如何使用 Akka Persistence 保存流式数据

How to save streaming data using Akka Persistence

我使用 StreamRefs 在集群中的参与者之间建立流连接。目前,在写入节点中,我手动将传入消息保存到日志文件中,但我想知道是否可以将其替换为用于写入的持久性 Sink 和用于在 actor 启动时读取的持久性 Source 来自 Akka Persistence 杂志。我一直在考虑用 Persistent actor 的 persist { evt => ... } 替换日志文件接收器,但由于它是异步执行的,所以我将失去背压。那么是否可以将带有背压的流式数据写入Akka Persistence journal,并在actor recover上以流式方式读取这些数据?

当前实施:

object Writer {
  case class WriteSinkRequest(userId: String) 
  case class WriteSinkReady(userId: String, sinkRef: SinkRef[ByteString])
  case class ReadSourceRequest(userId: String)
  case class ReadSourceReady(userId: String, sourceRef: SourceRef[ByteString])
}

class Writer extends Actor {

    // code omitted

    val logsDir = "logs"

    val path = Files.createDirectories(FileSystems.getDefault.getPath(logsDir))

    def logFile(id: String) = {
        path.resolve(id)
    }

    def logFileSink(logId: String): Sink[ByteString, Future[IOResult]] = FileIO.toPath(logFile(logId), Set(CREATE, WRITE, APPEND))
    def logFileSource(logId: String): Source[ByteString, Future[IOResult]] = FileIO.fromPath(logFile(logId))
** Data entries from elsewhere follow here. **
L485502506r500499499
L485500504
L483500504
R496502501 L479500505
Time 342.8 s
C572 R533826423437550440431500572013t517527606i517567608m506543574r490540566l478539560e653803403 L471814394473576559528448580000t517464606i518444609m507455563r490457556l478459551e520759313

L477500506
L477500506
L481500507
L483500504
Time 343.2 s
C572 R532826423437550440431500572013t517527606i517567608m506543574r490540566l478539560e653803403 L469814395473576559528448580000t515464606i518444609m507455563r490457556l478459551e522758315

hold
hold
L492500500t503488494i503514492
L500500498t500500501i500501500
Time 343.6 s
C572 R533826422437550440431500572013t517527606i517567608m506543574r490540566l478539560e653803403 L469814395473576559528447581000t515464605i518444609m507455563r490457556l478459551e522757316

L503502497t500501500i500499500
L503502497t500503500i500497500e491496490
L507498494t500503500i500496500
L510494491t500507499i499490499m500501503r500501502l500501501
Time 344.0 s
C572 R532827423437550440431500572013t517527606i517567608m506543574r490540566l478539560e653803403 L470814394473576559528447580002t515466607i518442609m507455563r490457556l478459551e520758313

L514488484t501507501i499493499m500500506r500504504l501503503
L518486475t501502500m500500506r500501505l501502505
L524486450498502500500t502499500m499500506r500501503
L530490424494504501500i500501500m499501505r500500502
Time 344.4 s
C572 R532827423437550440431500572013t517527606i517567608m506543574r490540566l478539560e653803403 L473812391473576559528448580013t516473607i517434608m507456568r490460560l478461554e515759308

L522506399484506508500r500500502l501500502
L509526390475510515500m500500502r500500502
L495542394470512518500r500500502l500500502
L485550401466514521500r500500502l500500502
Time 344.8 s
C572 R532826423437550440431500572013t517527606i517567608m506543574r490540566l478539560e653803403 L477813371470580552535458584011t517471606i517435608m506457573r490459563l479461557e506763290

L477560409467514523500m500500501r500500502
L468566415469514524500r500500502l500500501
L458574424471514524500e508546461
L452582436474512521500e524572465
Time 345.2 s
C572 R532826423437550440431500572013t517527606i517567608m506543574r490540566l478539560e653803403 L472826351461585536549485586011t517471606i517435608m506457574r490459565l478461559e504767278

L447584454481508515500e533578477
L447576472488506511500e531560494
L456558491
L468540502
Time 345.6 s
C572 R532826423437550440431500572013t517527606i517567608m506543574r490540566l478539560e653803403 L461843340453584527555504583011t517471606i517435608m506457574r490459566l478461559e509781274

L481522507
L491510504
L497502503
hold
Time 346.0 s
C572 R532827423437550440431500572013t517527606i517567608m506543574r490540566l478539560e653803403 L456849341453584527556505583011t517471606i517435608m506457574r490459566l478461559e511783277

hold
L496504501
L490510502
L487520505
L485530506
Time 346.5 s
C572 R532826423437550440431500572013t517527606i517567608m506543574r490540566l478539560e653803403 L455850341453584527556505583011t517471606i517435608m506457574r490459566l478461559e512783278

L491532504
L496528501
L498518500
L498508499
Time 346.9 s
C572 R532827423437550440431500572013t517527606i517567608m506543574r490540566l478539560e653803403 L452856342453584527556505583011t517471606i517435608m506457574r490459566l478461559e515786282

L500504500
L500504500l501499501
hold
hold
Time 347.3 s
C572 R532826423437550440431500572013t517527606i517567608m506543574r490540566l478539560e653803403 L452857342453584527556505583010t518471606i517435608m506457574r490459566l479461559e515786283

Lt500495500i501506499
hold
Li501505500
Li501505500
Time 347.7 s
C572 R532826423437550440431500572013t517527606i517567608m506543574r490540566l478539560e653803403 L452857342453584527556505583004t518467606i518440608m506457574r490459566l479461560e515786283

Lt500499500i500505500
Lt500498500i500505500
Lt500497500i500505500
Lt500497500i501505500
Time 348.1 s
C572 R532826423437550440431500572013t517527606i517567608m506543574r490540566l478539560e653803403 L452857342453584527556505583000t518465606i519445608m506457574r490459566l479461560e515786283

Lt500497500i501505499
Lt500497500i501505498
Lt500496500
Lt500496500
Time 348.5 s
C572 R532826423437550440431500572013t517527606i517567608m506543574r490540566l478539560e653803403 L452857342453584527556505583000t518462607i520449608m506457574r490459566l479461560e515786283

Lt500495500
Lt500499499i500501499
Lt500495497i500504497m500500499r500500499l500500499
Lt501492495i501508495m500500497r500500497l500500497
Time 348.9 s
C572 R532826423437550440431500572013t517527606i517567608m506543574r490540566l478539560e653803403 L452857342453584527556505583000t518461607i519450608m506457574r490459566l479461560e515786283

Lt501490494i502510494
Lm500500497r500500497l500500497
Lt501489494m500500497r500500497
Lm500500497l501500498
    override def receive: Receive = {
        case WriteSinkRequest(userId) => 
            // obtain the source you want to offer:
            val sink = logFileSink(userId)
            // materialize the SinkRef (the remote is like a source of data for us):
            val ref: Future[SinkRef[ByteString]] = StreamRefs.sinkRef[ByteString]().to(sink).run()
            // wrap the SinkRef in some domain message, such that the sender knows what source it is
            val reply: Future[WriteSinkReady] = ref.map(WriteSinkReady(userId, _))
            // reply to sender
            reply.pipeTo(sender())

        case ReadSourceRequest(userId) =>
            val source = logFileSource(userId)
            val ref: Future[SourceRef[ByteString]] = source.runWith(StreamRefs.sourceRef())
            val reply: Future[ReadSourceReady] = ref.map(ReadSourceReady(userId, _))
            reply pipeTo sender()

    }
}

P.S。是否可以创建不是 "save-to-journal" 接收器,而是流: incoming data to write ~> save to persistence journal ~> data that was written?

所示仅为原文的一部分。